Recipes and healthier alternatives
Phosphoric acid is primarily consumed via sodas, notably colas. Clear sodas, such as ginger ale, may help you cut down on your sugar consumption, but they’re still high in sugar, and there are healthier alternatives to these health-hazardous soft beverages.
If you really need a hit of bubbles, go for a naturally sparkling mineral water that provides carbonation without any added acids (read the labels to be sure) — plus, you’ll receive some minerals in your system without going overboard on sugar.
You may also try making switchel at home using my recipe. This easy-to-make, refreshing drink is packed with restorative nutrients, including inflammation-fighting ginger and apple cider vinegar.

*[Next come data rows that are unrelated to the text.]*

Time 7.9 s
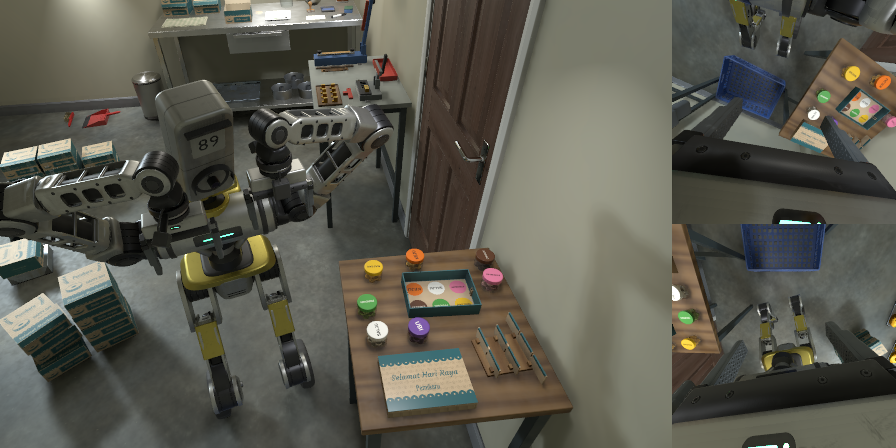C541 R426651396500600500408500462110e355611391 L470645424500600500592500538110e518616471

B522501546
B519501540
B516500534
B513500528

Another great soda substitute is kombucha. You receive a potent punch of probiotics, B vitamins, and enzymes, as well as the effervescent bubbles that come from natural fermentation. Coconut water is a healthier alternative to soda that also contains important electrolytes.

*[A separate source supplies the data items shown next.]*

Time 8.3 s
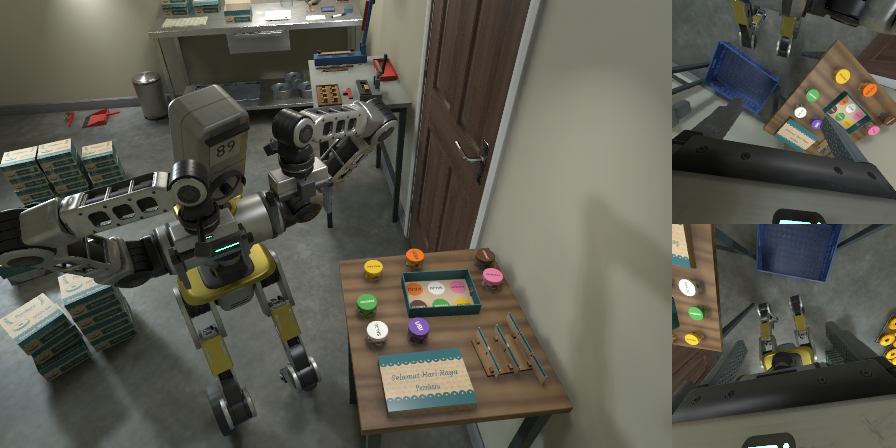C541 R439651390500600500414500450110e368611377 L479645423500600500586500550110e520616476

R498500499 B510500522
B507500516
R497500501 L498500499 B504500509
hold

- What is phosphoric acid, and how does it work? It’s an inorganic mineral acid that’s often employed as a preservative and flavor enhancer in food and beverage production.
- One of the most common items containing this acid is cola soda.
- This dubious preservative may also be found in various other ultra-processed foods and beverages, so check labels carefully. It’s even found in certain cheese and meat items.
- It’s difficult not to be concerned about what phosphoric acid or a cola beverage containing it may do to your health when you see how easily it removes rust from metal.
- Phosphoric acid may cause a loss in bone density and nutritional absorption (particularly in youngsters and the elderly) and an increase in the risk of chronic renal disease and internal acidity. All of this adds up to a deadly disease-promoting concoction.
- Colas are often the most difficult for many people to give up of all the foods and beverages that contain this acid. Still, there are so many better options that taste fantastic and really enhance your health rather than ruin it.
Frequently Asked Questions
What can replace phosphoric acid?
A: The only option is to replace it with a similar chemical that does not have the same reaction as phosphorus.
What are the dangers of phosphoric acid?
A: Phosphoric acid is an inorganic chemical compound produced as the hydrolysis product of phosphates (polyphosphate) and hydrogen chloride. The most important use for this acid is to manufacture fertilizers, including superphosphate, which can increase the level of available phosphorus in soils, pastures, and plants from rock phosphate deposits or seawater.
Is phosphoric acid environmentally friendly?
A: Phosphoric acid is a popular chemical that can be found in household products such as soap, laundry detergent, and food preservatives like pickles. It is also used to make fertilizers because it helps plants grow faster than they would without it. However, phosphoric acid does have some negative environmental effects when released into the air or if you spill a lot of the material on your skin. The EPA says that one way to reduce these effects is by using local renewable energy sources for manufacturing instead of non-renewable fossil fuels.